Technical white paper Page 7
• Environments that require host encrypted volumes—Writing blocks of zeros to a host-encrypted volume on a newly created HPE 3PAR
StoreServ thin-provisioned volume will cause space to be allocated on the TPVV because the encryption alters the content of the blocks.
Applying encryption to thin-provisioned volumes that already contain data or rekeying them also inflates the zero blocks, making the
volume consume space as if it was full-provisioned. Attempting to rethin the volume by writing zeros to allocated but unused space is not
possible as well. As a result, host encryption and thin provisioning do not cooperate well.
• Environments that require SAN encrypted volumes—Like host-based encryption, encryption by a device in the data path (for example,
SAN switch) will also alter the data stream so that blocks of zeros written by the host are not passed onto the storage. A notable
exception is Brocade SAN switches. With the introduction of Fabric OS 7.1.0, the Fabric OS encryption switch can automatically detect if a
disk LUN is a thin-provisioned LUN. If a LUN is detected as being thin-provisioned, then first-time encryption and rekey are done on the
allocated blocks only. This thin-provision LUN support requires no action by the user.
• Copy-on-write file systems with low data reduction ratios—File systems that write to new blocks rather than overwrite existing data are
not suitable for thin provisioning, as every write will allocate new storage until the volume is fully allocated. An example of a copy-on-write
(CoW) file system is Oracle Solaris ZFS.
Thin
The use of data reduction technologies has the significant operational benefit of reducing storage consumption. However, there are certain
scenarios where data reduction may not be of benefit and regular thin provisioning can be a better choice such as
• The data is to be stored solely on HDDs or tiered to HDDs using HPE 3PAR Adaptive Optimization.
• Environments that use application or file-system-based encryption, deduplication, or compression.

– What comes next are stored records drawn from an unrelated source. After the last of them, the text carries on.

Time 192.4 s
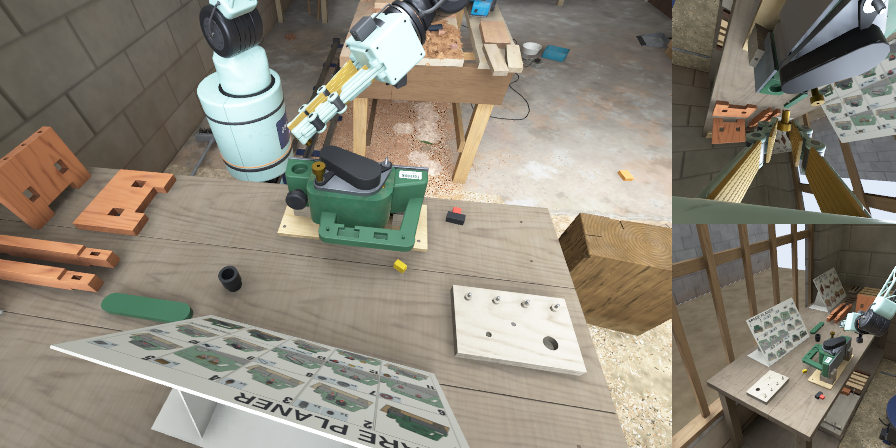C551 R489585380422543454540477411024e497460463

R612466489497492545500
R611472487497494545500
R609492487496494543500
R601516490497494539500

• High write workloads—With thin provisioning, metadata is only updated when space is allocated and subsequent overwrites do not
generate any metadata updates. Therefore, intensive write workloads can achieve higher performance without data reduction.
Compression
Compression is ideal for data that does not have a high level of redundancy. Data sets that are good candidates for compression include
• Databases—Most databases do not contain redundant data blocks but do have redundant data within blocks so they can benefit from
compression.
• Virtual machine (VM) images—VMs where the application data size far exceeds the operating system binaries size may not yield
significant deduplication savings but can benefit from compression of the application data.

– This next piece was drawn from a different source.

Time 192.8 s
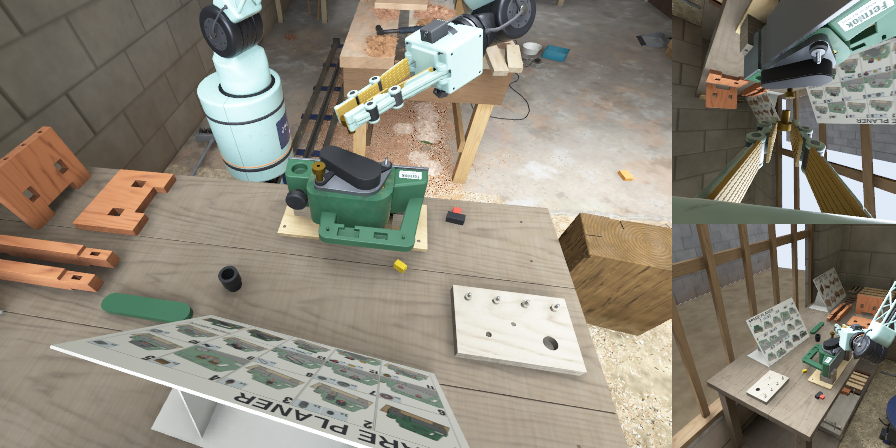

• Virtual desktop infrastructure (VDI)—Client virtualization environments with hosted nonpersistent desktops can achieve excellent
compression ratios.
Data with a low compression level should be stored on thin-provisioned volumes. Data sets that are not good candidates for compression
include
• Compressed data—The use of application or host-based compression will create a stream of unique data that will not benefit from
storage compression.
• Encrypted data—The use of host or SAN encryption will also result in a stream of unique data that will not benefit from storage
compression.
Use the Compression estimate tool to check the compression ratio of existing volumes before conversion to compression volumes.
Deduplication
Deduplication is ideal for data that has a high level of redundancy. Data sets that are good candidates for deduplication include
• Virtual machine (VM) images—The operating system binaries from multiple VMs can be reduced to a single copy by deduplication. Note
that the application data within the VMs may be unique will therefore not benefit from storage deduplication but may benefit from
compression.
• Virtual desktop infrastructure (VDI)—Client virtualization environments with hosted persistent desktops can achieve excellent
deduplication ratios. Note that nonpersistent desktops using linked clones will achieve lower ratios as the desktops share a single golden
image instead of each desktop having its own operating system image.
• Home directory and file shares—Users often store copies of the same file in their private workspaces and therefore storage deduplication
can offer significant space savings.